Donald Trump’s reality-bending political career began with a racist lie about America’s first black president, then pushed bigoted falsehoods about immigrants, followed by his mathematic­ally debunked nonsense about the 2016 vote.

No wonder his malleable base is concocting its own versions of reality around delusional conspiracy theories, some of which Trump didn’t begin but hasn’t tried to stop. The latest is the rise of “QAnon,” a dark internet fantasy that Trump’s crowds are now bringing into the real world.

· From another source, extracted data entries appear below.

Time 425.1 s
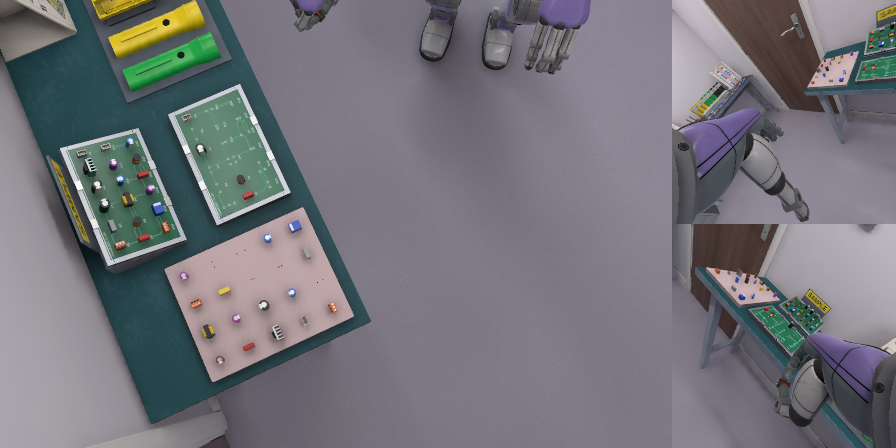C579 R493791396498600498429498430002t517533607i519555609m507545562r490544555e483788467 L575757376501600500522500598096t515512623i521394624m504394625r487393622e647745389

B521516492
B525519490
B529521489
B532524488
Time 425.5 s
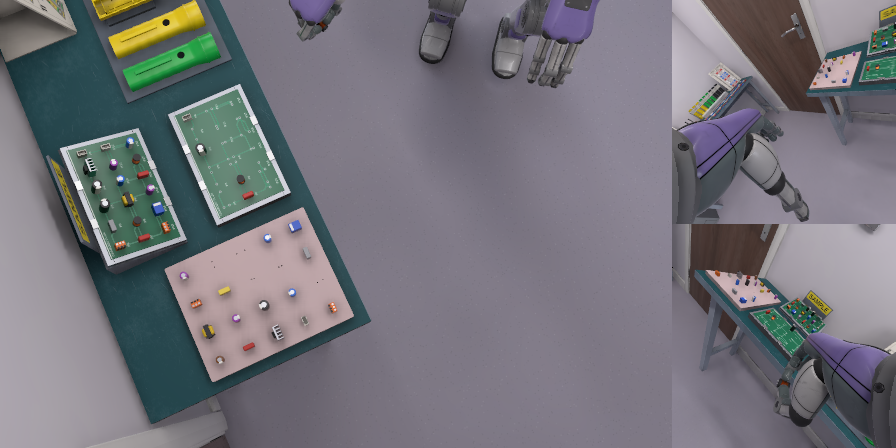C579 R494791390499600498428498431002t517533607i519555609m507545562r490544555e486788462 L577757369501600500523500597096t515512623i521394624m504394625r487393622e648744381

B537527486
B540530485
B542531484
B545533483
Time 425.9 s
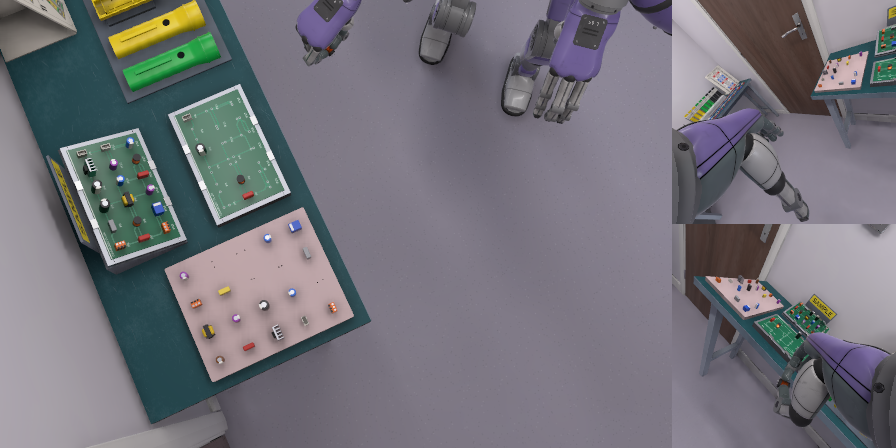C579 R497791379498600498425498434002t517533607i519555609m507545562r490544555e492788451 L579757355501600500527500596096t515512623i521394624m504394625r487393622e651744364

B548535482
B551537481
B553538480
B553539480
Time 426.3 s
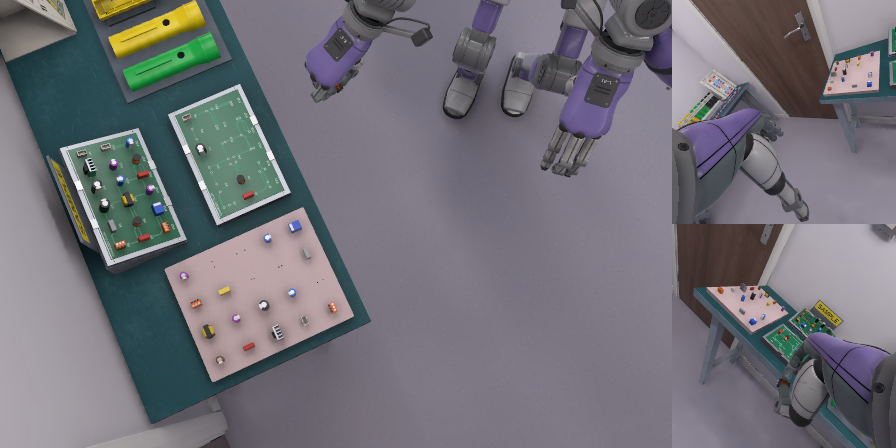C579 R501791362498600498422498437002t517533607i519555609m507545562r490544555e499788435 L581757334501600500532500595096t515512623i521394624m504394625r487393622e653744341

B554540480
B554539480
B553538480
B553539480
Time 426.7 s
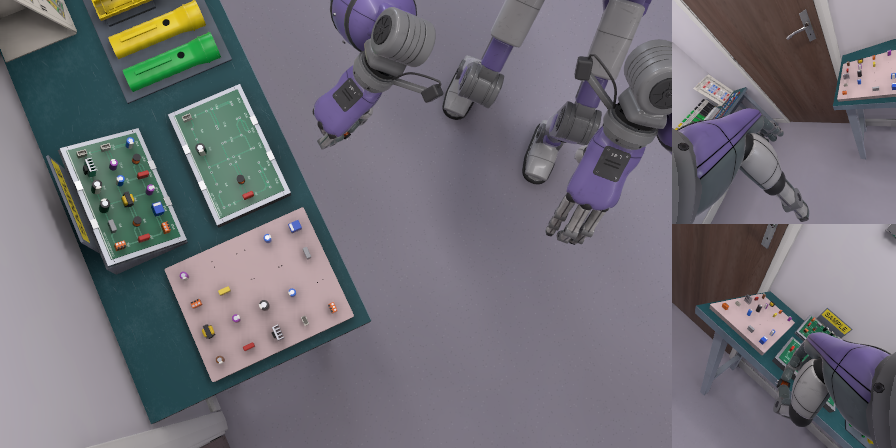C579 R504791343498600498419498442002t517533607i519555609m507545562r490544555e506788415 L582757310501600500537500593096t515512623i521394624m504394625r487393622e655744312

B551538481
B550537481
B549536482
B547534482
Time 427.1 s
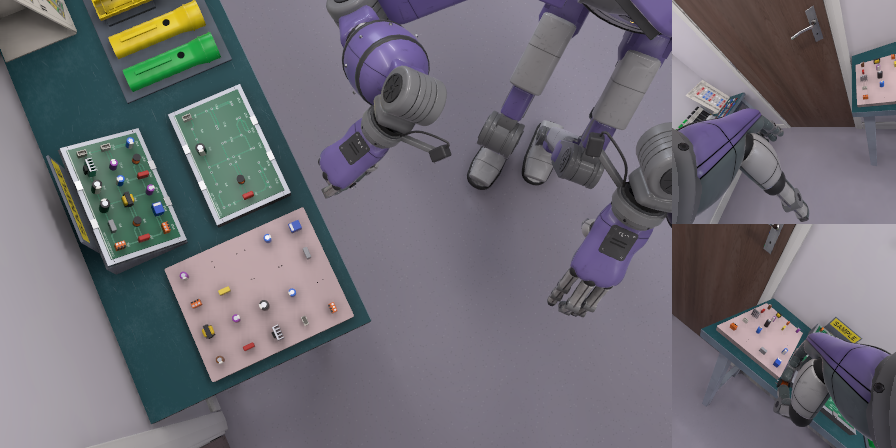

QAnon is named for an imaginary deep-cover operative with “Q”-level security clearance who leaks secrets online. Among them: Trump isn’t really under investigat­ion by Special Counsel Robert Mueller for possible collusion with Russia. That’s just their agreed-upon cover story as they work to free America from a secret globalist coup. Trump actually appointed Mueller himself to investigat­e Hillary Clinton, President Barack Obama and others for, among other things, running an internatio­nal pedophilia ring. Russian President Vladimir Putin is in on it. Oh, there’s a there’s a “white rabbit” that people are supposed to “follow.”

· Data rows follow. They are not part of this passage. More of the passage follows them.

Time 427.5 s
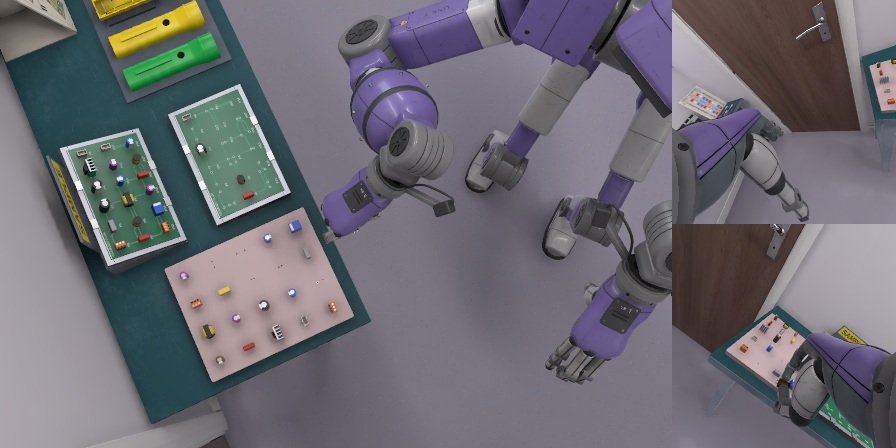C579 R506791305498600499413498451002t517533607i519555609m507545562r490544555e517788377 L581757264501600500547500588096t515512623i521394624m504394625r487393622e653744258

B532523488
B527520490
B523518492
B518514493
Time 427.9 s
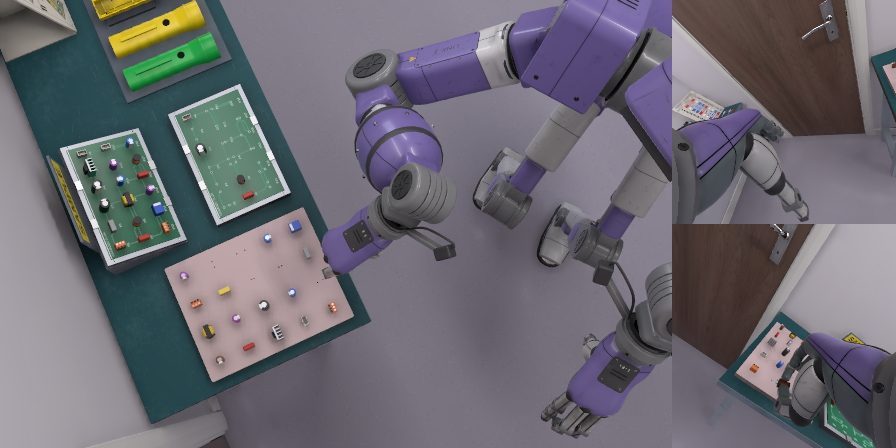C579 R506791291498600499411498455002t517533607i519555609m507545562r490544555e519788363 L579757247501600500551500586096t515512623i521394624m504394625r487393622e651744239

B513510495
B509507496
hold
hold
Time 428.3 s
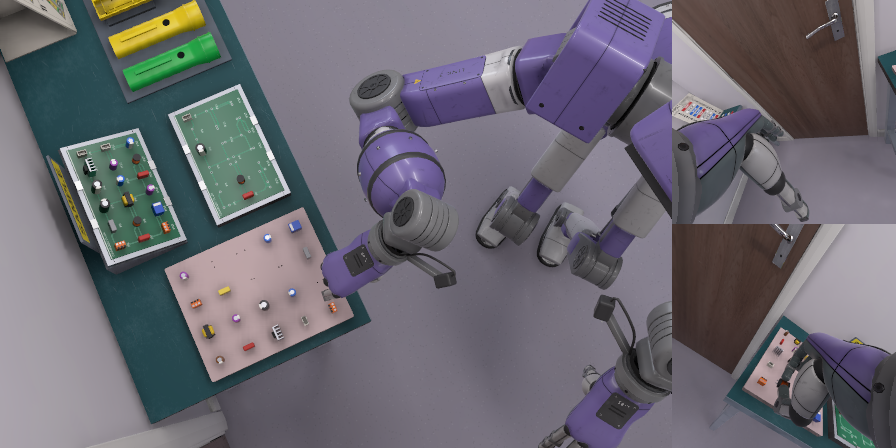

People have been showing up at Trump rallies with signs and T-shirts referencin­g “Q.” In June, a man with two guns and an armored truck blocked a bridge near the Hoover Dam demanding informatio­n that “Q” had reported was being kept secret.

What immediatel­y stands out about the wholly fabricated QAnon tale is how it transforms Trump from being the subject of an investigat­ion of a threat against America, to being the hero who is working to stop a threat. This isn’t just some random flat-Earth nuttery; this one is all about vindicatin­g Trump. That may explain why the White House hasn’t aggressive­ly tamped it down. Asked about it last week, Press Secretary Sarah Huckabee Sanders responded with only a generic statement that Trump condemns “any group that would incite violence.”

To which we would add: John F. Kennedy was killed by Lee Harvey Oswald alone. There were six manned moon landings between 1969 and 1972. And any president who lets his fans spread deranged fantasies about his political enemies without pushing back is being as irresponsi­ble as if he were spreading them himself.